Overview
In this episode of The Dashboard Effect, Brick Thompson and Landon Oaks take on the fear that has been circulating in software engineering communities: that AI tools are coming for developer jobs. Their argument is more nuanced and more optimistic than either the doom narrative or the uncritical enthusiasm that tends to dominate this conversation. AI is changing what great engineering looks like, but the demand for skilled engineers is not going away. What is going away is the ceiling on what a skilled engineer can accomplish.
The conversation is grounded in the real experience of a team that has been using these tools in production data engineering work and has watched the capabilities evolve significantly over a short period of time. See how Blue Margin’s Managed Data Service applies the latest AI engineering tools to deliver faster, more efficient data solutions for the organizations it serves, with the human expertise and architectural judgment that keeps quality, security, and context intact.
What This Episode Covers
Overcoming Resistance to AI Tools (0:00 – 2:57)
Many developers formed their opinions about AI coding tools based on early experiences with models that were genuinely unreliable, and those opinions have not been updated to reflect how dramatically the tools have improved. The hosts make the case for re-evaluation with an open mind, arguing that the gap between where the tools were in late 2025 and where they are now is large enough to invalidate conclusions drawn from the earlier experience.
The New Engineering Mindset (3:00 – 6:59)
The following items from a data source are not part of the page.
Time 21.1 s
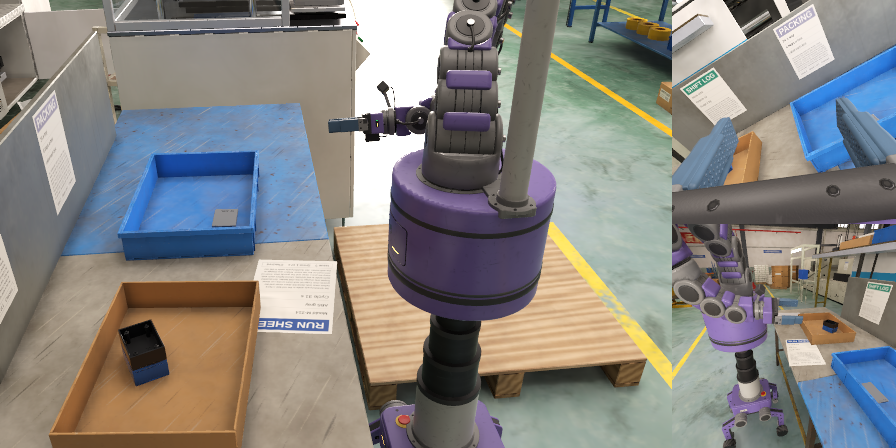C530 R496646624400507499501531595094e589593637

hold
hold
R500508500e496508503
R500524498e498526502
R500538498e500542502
The shift the hosts describe is from writing code to orchestrating it. Great engineers are increasingly using AI to handle repetitive, boilerplate work while applying their own architectural expertise and judgment to review, refine, and ensure the output is modular, efficient, and maintainable. The engineering value moves up the stack toward design and taste rather than disappearing, and the engineers who make that transition are significantly more productive than those who do not.
Building an AI Enablement Culture (7:00 – 9:14)
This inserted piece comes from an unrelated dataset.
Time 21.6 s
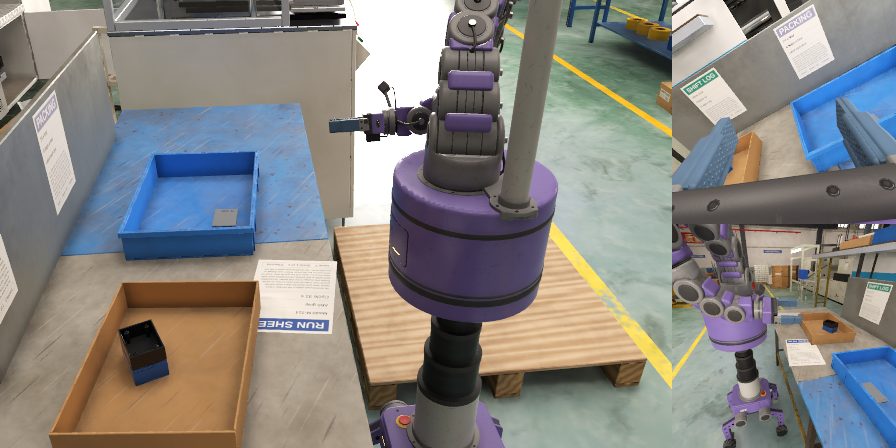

Leaders who want their teams to adopt AI tools effectively should invest in creating an environment where early adopters share successful workflows and demonstrate what is possible to colleagues who are more skeptical or less experienced with the tools. That peer-to-peer knowledge sharing is faster and more credible than top-down mandates, and it produces the kind of organic adoption that turns individual productivity gains into team-wide capability improvements.
The Future of Software Engineering Jobs (9:15 – 12:29)
The hosts push back on the apocalyptic framing of AI’s impact on software careers. Demand for software professionals continues to grow, and the engineers who will thrive are the ones who integrate AI into their workflows rather than resisting it. The skill set is shifting, but the profession is not disappearing. What is changing is the floor of what a competent engineer can produce and the ceiling of what an exceptional one can accomplish.
Tooling Advancements: Claude Code and ChatGPT Codex (12:30 – 14:09)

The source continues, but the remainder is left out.